Objectives: The purpose of this study was to investigate the antifungal effect of bee venom (BV) and sweet bee venom (SBV) against Candida albicans (C. albicans) clinical isolates. Methods: In this study, BV and SBV were examined for antifungal activities against the Korean Collection for Type Cultures (KCTC) strain and 10 clinical isolates of C. albicans. The disk diffusion method was used to measure the antifungal activity and minimum inhibitory concentration (MIC) assays were performed by using a broth microdilution method. Also, a killing curve assay was conducted to investigate the kinetics of the anti-fungal action.
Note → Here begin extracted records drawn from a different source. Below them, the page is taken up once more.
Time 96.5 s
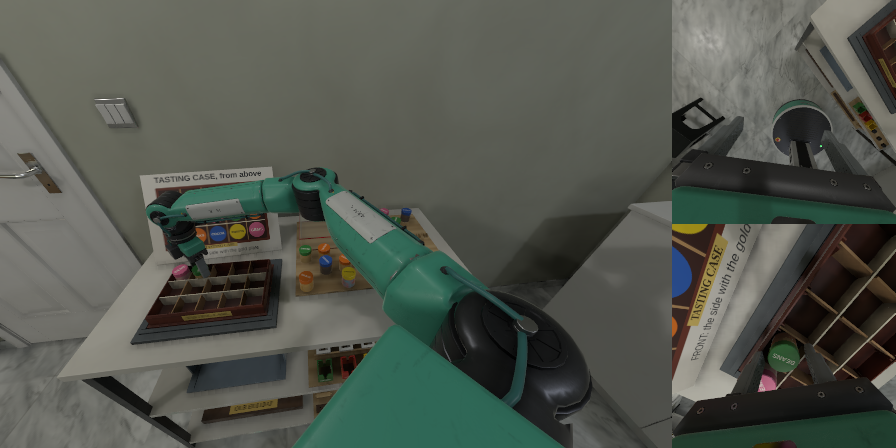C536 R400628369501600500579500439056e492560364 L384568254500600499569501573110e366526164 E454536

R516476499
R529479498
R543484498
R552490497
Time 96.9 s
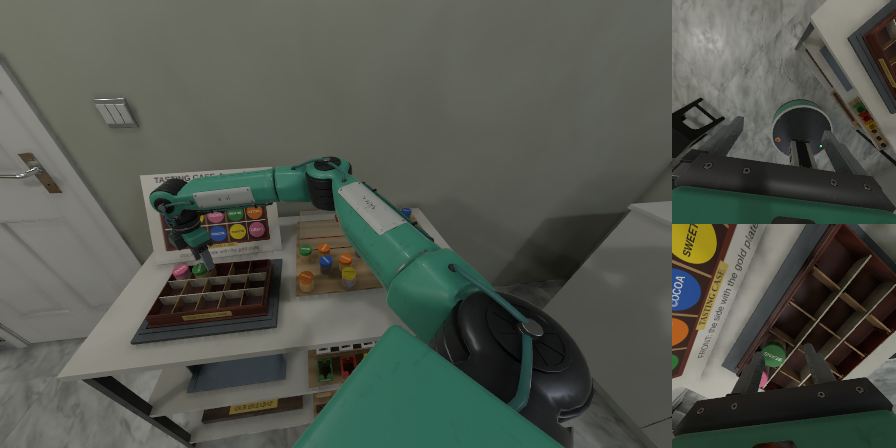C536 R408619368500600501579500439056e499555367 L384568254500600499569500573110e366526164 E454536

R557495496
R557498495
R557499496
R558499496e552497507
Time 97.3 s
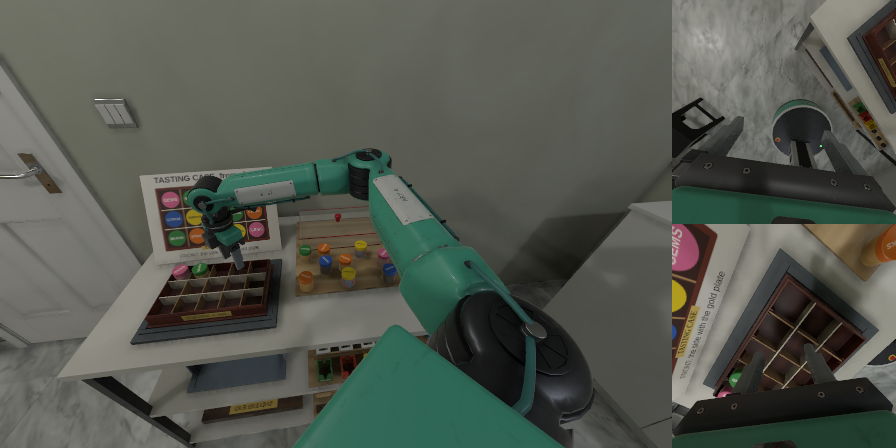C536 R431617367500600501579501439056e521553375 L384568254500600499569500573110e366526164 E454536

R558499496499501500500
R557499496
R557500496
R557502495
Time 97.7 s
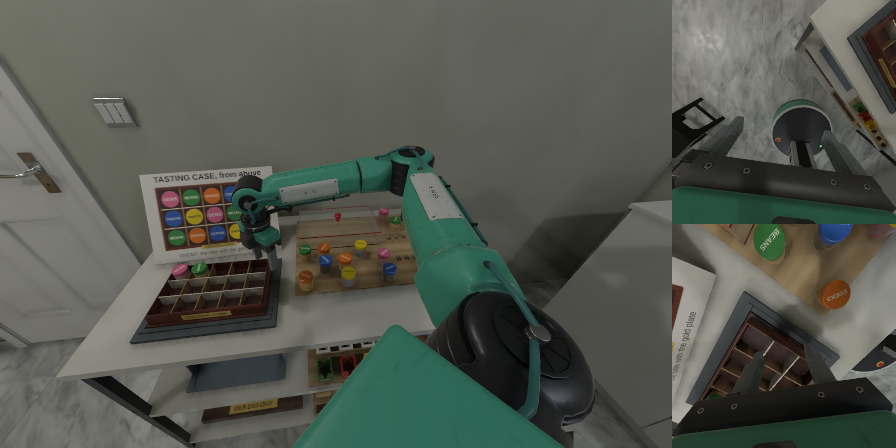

Results: BV and SBV showed antifungal activity against 10 clinical isolates of C. albicans that were cultured from blood and the vagina by using disk diffusion method. The MIC values obtained for clinical isolates by using the broth microdilution method varied from $62.5{\mu}g/mL$ to $125{\mu}g/mL$ for BV and from $15.63{\mu}g/mL$ to $62.5{\mu}g/mL$ for SBV. In the killing-curve assay, SBV behaved as amphotericin B, which was used as positive control, did. The antifungal efficacy of SBV was much higher than that of BV. Conclusion: BV and SBV showed antifungal activity against C. albicans clinical strains that were isolated from blood and the vagina. Especially, SBV might be a candidate for a new antifungal agent against C. albicans clinical isolates.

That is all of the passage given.